There are a handful of us from a rock in the middle of the Pacific Ocean that formed a bond more than four decades ago. You all know who you are. Den, I can speak for all of us in that group – your passing this past weekend seriously rocked our world. I wasn’t going to write or post anything because that would mean the news was real and I wasn’t ready to accept it. Even as I spoke with Rubes to confirm the news, nothing she was saying rung true. I was just talking to you on the phone about coming for a visit this week. We sent texts on how easy that drive was going to be. You just texted me the ingredients for that flank steak. WTF, you promised me your fried rice – I was going to cheat on my diet this weekend.

As tears stream down my face writing this, I’m overcome with emotions and memories. Riding bikes in the rain, making forts out of cardboard boxes, weekends at Barber’s Point and Fort Derussy - learning to swim, surf and fish… jumping into Blow Hole every chance we got… all the Easters at Bellows, Saturday night poker parties and the random sleepovers because our parents wanted to go dancing at the Ilikai. Oh, and remember that time at Foster’s Point when you fell off the pier (or did we push you?) – or was that Efren Jr.? We may have formed our bond because of our parents… but we made them last because of our ohana within the ohana.

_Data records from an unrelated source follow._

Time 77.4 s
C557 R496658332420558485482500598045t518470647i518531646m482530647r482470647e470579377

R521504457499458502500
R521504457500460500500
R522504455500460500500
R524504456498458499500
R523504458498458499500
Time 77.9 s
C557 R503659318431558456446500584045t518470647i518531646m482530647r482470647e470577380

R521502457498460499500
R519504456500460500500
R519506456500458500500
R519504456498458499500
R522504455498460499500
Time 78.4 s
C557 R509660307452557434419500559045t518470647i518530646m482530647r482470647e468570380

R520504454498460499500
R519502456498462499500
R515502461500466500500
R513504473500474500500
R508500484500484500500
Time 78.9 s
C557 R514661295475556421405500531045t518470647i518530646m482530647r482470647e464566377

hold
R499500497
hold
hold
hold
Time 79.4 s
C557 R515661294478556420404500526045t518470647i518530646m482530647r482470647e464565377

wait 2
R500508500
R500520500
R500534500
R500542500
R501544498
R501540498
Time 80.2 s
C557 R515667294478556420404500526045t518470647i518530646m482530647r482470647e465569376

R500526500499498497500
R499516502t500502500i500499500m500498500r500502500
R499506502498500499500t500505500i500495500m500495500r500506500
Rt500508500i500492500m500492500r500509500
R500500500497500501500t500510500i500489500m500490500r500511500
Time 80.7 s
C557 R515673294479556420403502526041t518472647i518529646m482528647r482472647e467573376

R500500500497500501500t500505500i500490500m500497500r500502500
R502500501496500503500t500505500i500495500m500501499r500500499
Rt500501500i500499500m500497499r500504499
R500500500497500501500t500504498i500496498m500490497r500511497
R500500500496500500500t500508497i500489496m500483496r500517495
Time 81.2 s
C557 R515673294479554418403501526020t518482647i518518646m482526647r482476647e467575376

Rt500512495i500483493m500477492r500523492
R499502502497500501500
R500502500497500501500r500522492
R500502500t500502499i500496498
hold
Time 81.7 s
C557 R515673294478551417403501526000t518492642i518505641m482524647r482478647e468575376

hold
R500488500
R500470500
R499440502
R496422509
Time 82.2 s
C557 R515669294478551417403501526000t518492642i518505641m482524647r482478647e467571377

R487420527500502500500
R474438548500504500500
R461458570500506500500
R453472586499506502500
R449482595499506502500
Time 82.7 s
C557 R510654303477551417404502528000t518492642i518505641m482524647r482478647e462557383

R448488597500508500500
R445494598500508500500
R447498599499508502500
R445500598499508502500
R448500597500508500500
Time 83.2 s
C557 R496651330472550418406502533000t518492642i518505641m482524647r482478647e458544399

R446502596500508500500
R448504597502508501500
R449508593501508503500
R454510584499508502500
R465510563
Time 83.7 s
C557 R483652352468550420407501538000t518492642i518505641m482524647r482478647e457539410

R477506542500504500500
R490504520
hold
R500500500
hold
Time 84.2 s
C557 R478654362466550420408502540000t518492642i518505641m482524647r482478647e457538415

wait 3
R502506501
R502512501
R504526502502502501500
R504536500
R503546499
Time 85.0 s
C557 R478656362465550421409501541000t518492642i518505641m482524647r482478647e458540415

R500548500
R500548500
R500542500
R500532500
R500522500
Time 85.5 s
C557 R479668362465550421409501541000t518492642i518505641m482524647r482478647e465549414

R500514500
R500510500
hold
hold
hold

As we grew up and moved to the mainland, we lived in different cities, went to different high schools – but we always saw each other at some family function at least once a year. Eun reminded me about the time you broke the window at our house in San Diego and when we had that Fender Bender in Del Mar? Good times (maybe not so good for our parents). What about the time we tried to fit 14 people in the Buick that summer when I first got my license – just so we could all go swimming together at my house? It didn’t matter where we lived - we could go months or years without seeing each other but in an instant, we just picked-up where we left off.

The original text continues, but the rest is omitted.